From a comprehensive study of self-consistent and density-corrected pure and hybrid SCAN, rSCAN, and r²SCAN mGGA functionals, we can conclude the following:

• Both for self-consistent and for HF-DFT series, the WTMAD2 global minimum is the same for all three SCAN variants. The only exception is HF-rSCANn, where the overall minimum is near 25% HF exchange instead of near 10% for the other two. Among all the functionals tested, the pure mGGA form is a low-cost alternative for all three SCAN variants.

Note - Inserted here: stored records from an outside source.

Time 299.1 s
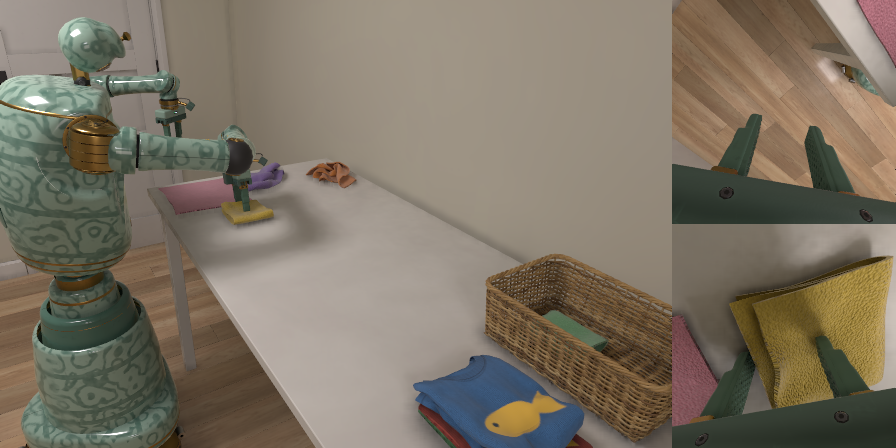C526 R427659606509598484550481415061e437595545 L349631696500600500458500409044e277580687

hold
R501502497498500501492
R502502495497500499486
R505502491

• The choice of SCAN variant can significantly influence the performance of the dispersion-uncorrected HF-DFT series. However, upon introducing D4 dispersion, the WTMAD2 gaps between different SCAN variants almost vanish. At lower percentages of HF exchange, self-consistent SCANn and r²SCANn hybrids perform similarly. However, with D4 correction, r²SCANn-D4 outperforms rSCANn-D4 and SCANn-D4.
• For the small-molecule thermochemistry and barrier height subsets, different SCAN variants perform comparably in the pure and hybrid self-consistent and HF-DFT series.
• Irrespective of the choice of SCAN variant, the use of ROHF and ROKS densities are clearly beneficial for hybrid HF-DFT and self-consistent functionals.
• Among all the functionals tested, HF-r²SCAN₁₀-D4 offers the lowest WTMAD2 (4.85 kcal/mol), just below HF-SCAN₁₀-D4 (WTMAD2 = 4.96 kcal/mol) and without the latter’s grid convergence issues. The same remark applies concerning HF-DFT, with HF-r²SCAN-D4 (WTMAD2 = 5.01 kcal/mol) slightly outperforming HF-SCAN-D4 (WTMAD2 = 5.05 kcal/mol).
• Overall, and taking into account the reduced grid sensitivity resulting from its regularization, we find that r²SCAN’s superiority over SCAN is also retained for hybrids and for HF-DFT.